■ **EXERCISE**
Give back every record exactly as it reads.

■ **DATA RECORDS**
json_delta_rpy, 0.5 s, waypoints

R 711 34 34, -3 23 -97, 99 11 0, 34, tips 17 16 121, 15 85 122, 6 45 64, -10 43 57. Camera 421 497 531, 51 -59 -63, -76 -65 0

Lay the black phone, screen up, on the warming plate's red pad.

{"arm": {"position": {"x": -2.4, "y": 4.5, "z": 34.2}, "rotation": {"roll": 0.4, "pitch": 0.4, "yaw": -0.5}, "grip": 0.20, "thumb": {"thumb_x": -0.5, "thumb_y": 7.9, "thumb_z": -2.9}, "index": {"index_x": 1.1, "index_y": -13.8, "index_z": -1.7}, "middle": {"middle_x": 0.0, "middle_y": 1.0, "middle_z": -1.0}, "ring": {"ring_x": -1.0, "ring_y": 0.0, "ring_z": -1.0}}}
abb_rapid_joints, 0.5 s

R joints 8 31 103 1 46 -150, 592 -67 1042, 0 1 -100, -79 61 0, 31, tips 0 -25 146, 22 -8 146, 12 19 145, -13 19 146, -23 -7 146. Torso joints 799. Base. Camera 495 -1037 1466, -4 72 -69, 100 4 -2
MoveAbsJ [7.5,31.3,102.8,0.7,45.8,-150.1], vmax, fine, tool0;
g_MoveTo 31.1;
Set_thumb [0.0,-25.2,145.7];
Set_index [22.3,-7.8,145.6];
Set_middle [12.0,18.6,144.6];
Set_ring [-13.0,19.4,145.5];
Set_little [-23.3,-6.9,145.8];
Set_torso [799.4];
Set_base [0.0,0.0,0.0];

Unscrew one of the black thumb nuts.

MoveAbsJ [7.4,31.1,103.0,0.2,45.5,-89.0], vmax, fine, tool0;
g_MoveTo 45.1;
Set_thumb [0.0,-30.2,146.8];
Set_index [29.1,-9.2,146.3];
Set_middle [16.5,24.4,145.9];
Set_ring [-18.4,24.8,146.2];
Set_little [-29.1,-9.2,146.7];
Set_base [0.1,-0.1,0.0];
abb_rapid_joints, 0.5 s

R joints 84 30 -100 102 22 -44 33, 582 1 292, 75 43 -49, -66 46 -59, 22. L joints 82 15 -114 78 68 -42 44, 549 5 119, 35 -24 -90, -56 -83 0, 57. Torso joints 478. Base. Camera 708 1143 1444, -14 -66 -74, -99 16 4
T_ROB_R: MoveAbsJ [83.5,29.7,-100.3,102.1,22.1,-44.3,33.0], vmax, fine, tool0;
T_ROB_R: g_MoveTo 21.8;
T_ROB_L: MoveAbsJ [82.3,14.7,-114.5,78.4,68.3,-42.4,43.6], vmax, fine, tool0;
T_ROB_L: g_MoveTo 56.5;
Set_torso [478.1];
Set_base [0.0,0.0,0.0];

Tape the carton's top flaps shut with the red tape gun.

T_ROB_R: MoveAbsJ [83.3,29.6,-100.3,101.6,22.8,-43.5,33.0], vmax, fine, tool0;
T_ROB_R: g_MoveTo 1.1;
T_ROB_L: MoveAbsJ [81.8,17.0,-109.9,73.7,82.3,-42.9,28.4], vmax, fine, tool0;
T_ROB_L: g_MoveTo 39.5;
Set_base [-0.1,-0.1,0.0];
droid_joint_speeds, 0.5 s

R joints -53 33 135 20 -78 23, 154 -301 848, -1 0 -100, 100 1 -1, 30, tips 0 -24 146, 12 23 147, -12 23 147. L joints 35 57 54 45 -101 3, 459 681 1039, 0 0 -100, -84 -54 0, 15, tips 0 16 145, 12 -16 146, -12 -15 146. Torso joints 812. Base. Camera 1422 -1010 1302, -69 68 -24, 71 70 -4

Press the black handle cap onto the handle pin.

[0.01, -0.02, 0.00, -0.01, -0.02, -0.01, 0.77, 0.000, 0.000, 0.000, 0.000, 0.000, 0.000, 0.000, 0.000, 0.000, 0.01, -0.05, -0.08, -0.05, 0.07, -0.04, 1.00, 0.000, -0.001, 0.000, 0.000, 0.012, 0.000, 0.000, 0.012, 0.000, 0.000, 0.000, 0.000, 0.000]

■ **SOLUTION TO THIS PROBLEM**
json_delta_rpy, 0.5 s, waypoints

R 711 34 34, -3 23 -97, 99 11 0, 34, tips 17 16 121, 15 85 122, 6 45 64, -10 43 57. Camera 421 497 531, 51 -59 -63, -76 -65 0

Lay the black phone, screen up, on the warming plate's red pad.

{"arm": {"position": {"x": -2.4, "y": 4.5, "z": 34.2}, "rotation": {"roll": 0.4, "pitch": 0.4, "yaw": -0.5}, "grip": 0.20, "thumb": {"thumb_x": -0.5, "thumb_y": 7.9, "thumb_z": -2.9}, "index": {"index_x": 1.1, "index_y": -13.8, "index_z": -1.7}, "middle": {"middle_x": 0.0, "middle_y": 1.0, "middle_z": -1.0}, "ring": {"ring_x": -1.0, "ring_y": 0.0, "ring_z": -1.0}}}
abb_rapid_joints, 0.5 s

R joints 8 31 103 1 46 -150, 592 -67 1042, 0 1 -100, -79 61 0, 31, tips 0 -25 146, 22 -8 146, 12 19 145, -13 19 146, -23 -7 146. Torso joints 799. Base. Camera 495 -1037 1466, -4 72 -69, 100 4 -2
MoveAbsJ [7.5,31.3,102.8,0.7,45.8,-150.1], vmax, fine, tool0;
g_MoveTo 31.1;
Set_thumb [0.0,-25.2,145.7];
Set_index [22.3,-7.8,145.6];
Set_middle [12.0,18.6,144.6];
Set_ring [-13.0,19.4,145.5];
Set_little [-23.3,-6.9,145.8];
Set_torso [799.4];
Set_base [0.0,0.0,0.0];

Unscrew one of the black thumb nuts.

MoveAbsJ [7.4,31.1,103.0,0.2,45.5,-89.0], vmax, fine, tool0;
g_MoveTo 45.1;
Set_thumb [0.0,-30.2,146.8];
Set_index [29.1,-9.2,146.3];
Set_middle [16.5,24.4,145.9];
Set_ring [-18.4,24.8,146.2];
Set_little [-29.1,-9.2,146.7];
Set_base [0.1,-0.1,0.0];
abb_rapid_joints, 0.5 s

R joints 84 30 -100 102 22 -44 33, 582 1 292, 75 43 -49, -66 46 -59, 22. L joints 82 15 -114 78 68 -42 44, 549 5 119, 35 -24 -90, -56 -83 0, 57. Torso joints 478. Base. Camera 708 1143 1444, -14 -66 -74, -99 16 4
T_ROB_R: MoveAbsJ [83.5,29.7,-100.3,102.1,22.1,-44.3,33.0], vmax, fine, tool0;
T_ROB_R: g_MoveTo 21.8;
T_ROB_L: MoveAbsJ [82.3,14.7,-114.5,78.4,68.3,-42.4,43.6], vmax, fine, tool0;
T_ROB_L: g_MoveTo 56.5;
Set_torso [478.1];
Set_base [0.0,0.0,0.0];

Tape the carton's top flaps shut with the red tape gun.

T_ROB_R: MoveAbsJ [83.3,29.6,-100.3,101.6,22.8,-43.5,33.0], vmax, fine, tool0;
T_ROB_R: g_MoveTo 1.1;
T_ROB_L: MoveAbsJ [81.8,17.0,-109.9,73.7,82.3,-42.9,28.4], vmax, fine, tool0;
T_ROB_L: g_MoveTo 39.5;
Set_base [-0.1,-0.1,0.0];
droid_joint_speeds, 0.5 s

R joints -53 33 135 20 -78 23, 154 -301 848, -1 0 -100, 100 1 -1, 30, tips 0 -24 146, 12 23 147, -12 23 147. L joints 35 57 54 45 -101 3, 459 681 1039, 0 0 -100, -84 -54 0, 15, tips 0 16 145, 12 -16 146, -12 -15 146. Torso joints 812. Base. Camera 1422 -1010 1302, -69 68 -24, 71 70 -4

Press the black handle cap onto the handle pin.

[0.01, -0.02, 0.00, -0.01, -0.02, -0.01, 0.77, 0.000, 0.000, 0.000, 0.000, 0.000, 0.000, 0.000, 0.000, 0.000, 0.01, -0.05, -0.08, -0.05, 0.07, -0.04, 1.00, 0.000, -0.001, 0.000, 0.000, 0.012, 0.000, 0.000, 0.012, 0.000, 0.000, 0.000, 0.000, 0.000]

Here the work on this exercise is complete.